A 2-year-old 5.3-kg sexually intact male Miniature Schnauzer was referred for further evaluation of possible intravertebral disk herniation as an underlying cause of a 1-day history of sudden onset of signs of pain in the vertebral column or abdomen. One day earlier, the owners noticed that the dog had an unusual hunched position and became aggressive when picked up or touched on its abdomen. The owners had adopted the dog 1 month earlier and had no previous history for the dog other than it had a healed pelvic fracture from having been kicked by a horse and then underwent surgical repair.

On referral examination, the dog was bright, alert, and ambulatory but maintained a kyphotic posture when standing. All vital signs were within reference limits, and no abnormalities were found on thoracic auscultation.

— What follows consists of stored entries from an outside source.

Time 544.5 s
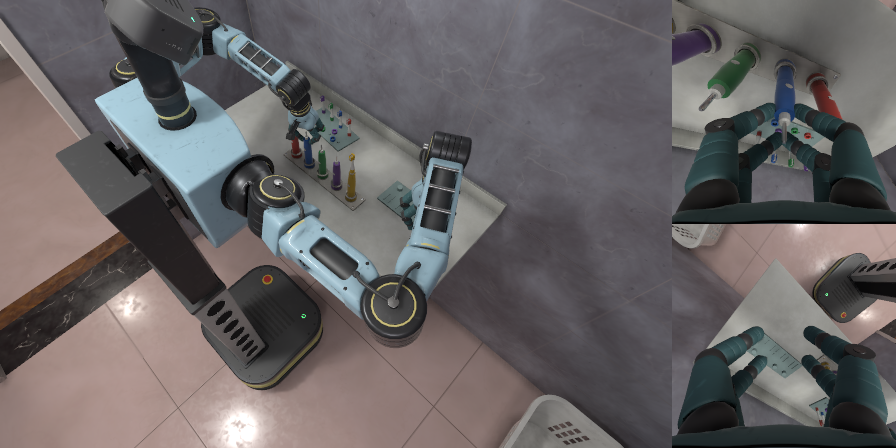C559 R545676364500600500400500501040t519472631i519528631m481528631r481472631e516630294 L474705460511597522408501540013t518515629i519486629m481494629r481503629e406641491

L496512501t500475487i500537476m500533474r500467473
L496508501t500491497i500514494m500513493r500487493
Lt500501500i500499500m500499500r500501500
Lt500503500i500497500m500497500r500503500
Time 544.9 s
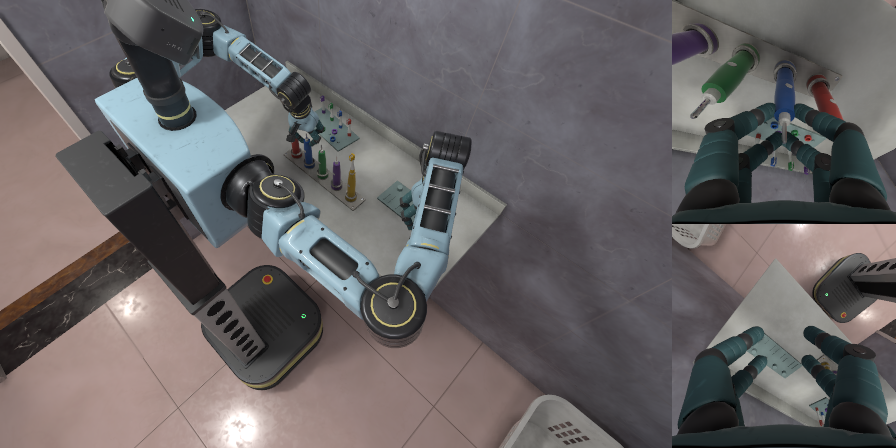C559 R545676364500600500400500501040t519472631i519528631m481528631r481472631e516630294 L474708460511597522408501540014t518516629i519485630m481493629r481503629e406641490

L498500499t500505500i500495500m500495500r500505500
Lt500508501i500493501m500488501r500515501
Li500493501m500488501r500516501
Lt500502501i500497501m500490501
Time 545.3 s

Abdominal palpation elicited signs of pain, and there was a soft tissue mass (approx 6 cm in diameter) in the left inguinal region. Rectal examination revealed mild stenosis of the pelvic canal with a hard protuberance palpable on the left side of the canal. Both testicles were descended; however, the right testicle was substantially smaller than the left. Neurologic examination revealed no additional abnormalities, and results of the orthopedic examination were within reference limits.

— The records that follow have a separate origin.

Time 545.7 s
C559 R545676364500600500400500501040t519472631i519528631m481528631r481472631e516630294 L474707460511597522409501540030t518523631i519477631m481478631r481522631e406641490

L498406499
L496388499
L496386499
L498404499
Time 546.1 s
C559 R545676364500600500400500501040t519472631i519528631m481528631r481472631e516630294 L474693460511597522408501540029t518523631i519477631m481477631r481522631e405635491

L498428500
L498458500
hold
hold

Results of a CBC indicated moderate neutrophilia (20,384 neutrophils/μL; reference range, 3,000 to 11,500 neutrophils/μL). Serum biochemical analysis revealed mild hypokalemia (2.8 mmol/L; reference range, 3.3 to 4.6 mmol/L), hypermagnesemia (2.3 mg/dL; reference range, 1.7 to 2.1 mg/dL), and hypoproteinemia (5.4 g/dL; reference range, 5.7 to 7.8 g/dL). Urinalysis on a sample of urine obtained by cystocentesis revealed that the dog had inactive sediment and adequate urine-concentrating ability (urine specific gravity, 1.029). Three-view abdominal radiography was performed (Figure 1).

Figure 1
Figure 1

Right lateral (A), left lateral (B), and ventrodorsal (C) caudal abdominal and pelvic radiographic images of a 2-year-old 5.3-kg sexually intact male Miniature Schnauzer referred for further evaluation of possible intravertebral disk herniation as an underlying cause of a 1-day history of sudden onset of signs of pain in the vertebral column or abdomen.

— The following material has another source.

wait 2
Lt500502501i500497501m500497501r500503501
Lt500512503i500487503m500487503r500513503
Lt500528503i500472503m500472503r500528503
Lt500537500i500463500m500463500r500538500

Citation: Journal of the American Veterinary Medical Association 259, 12; 10.2460/javma.19.10.0483

Formulate differential diagnoses, then continue reading.

Diagnostic Findings and Interpretation

Abdominal radiography revealed a mixed gas and soft tissue opacity thickening in the left inguinal region; a surgically repaired and healed fracture of the left ilium with an orthopedic plate and 7 screws in place, and several nonunion fractures of the pubis and left ischium extending into the left acetabulum (Figure 2). In all images, the prepubic tendon appeared intact.

Figure 2
Figure 2

Same images as in Figure 1. There are gas opacities surrounded by a soft tissue opacity (dotted arrows) in the left inguinal area. Also evident are an orthopedic plate and screws affixed to the left ilium, multiple nonunion fractures of the pubis and left ischium that extend into the left acetabulum (solid arrows). The prepubic tendon appears intact.

Citation: Journal of the American Veterinary Medical Association 259, 12; 10.2460/javma.19.10.0483

Abdominal ultrasonography revealed that the left inguinal area had a rent in the body wall through which a loop of small intestine protruded into the subcutaneous tissue (Figure 3). The herniated loop of small intestine had thickened and irregular wall architecture, and blood flow within the herniated portion was confirmed with color-flow Doppler ultrasonography (not shown). The surrounding mesentery was hyperechoic, and there was a small volume of free fluid surrounding the herniated loop of small intestine. Scant peritoneal effusion in the splenic and hepatic region was also identified. Ultrasonography of the testicles (not shown) revealed typical echogenicity and echotexture bilaterally and supported our earlier finding that the right testicle was substantially smaller than the left.

Figure 3
Figure 3

Ultrasonographic image of the soft tissue mass in the left inguinal area of the dog described in Figure 1. There is a rent (approx 2 cm diameter; white solid arrows) in the body wall in the left inguinal region through which a distal segment of the small intestine (black arrow) protrudes into the surrounding subcutaneous tissue. This herniated loop of small intestine has thickened and irregular wall architecture (double-headed arrow). A small volume of free fluid (white dotted arrows) is adjacent to the herniated loop of intestine. The scale along the left of the image is in centimeters.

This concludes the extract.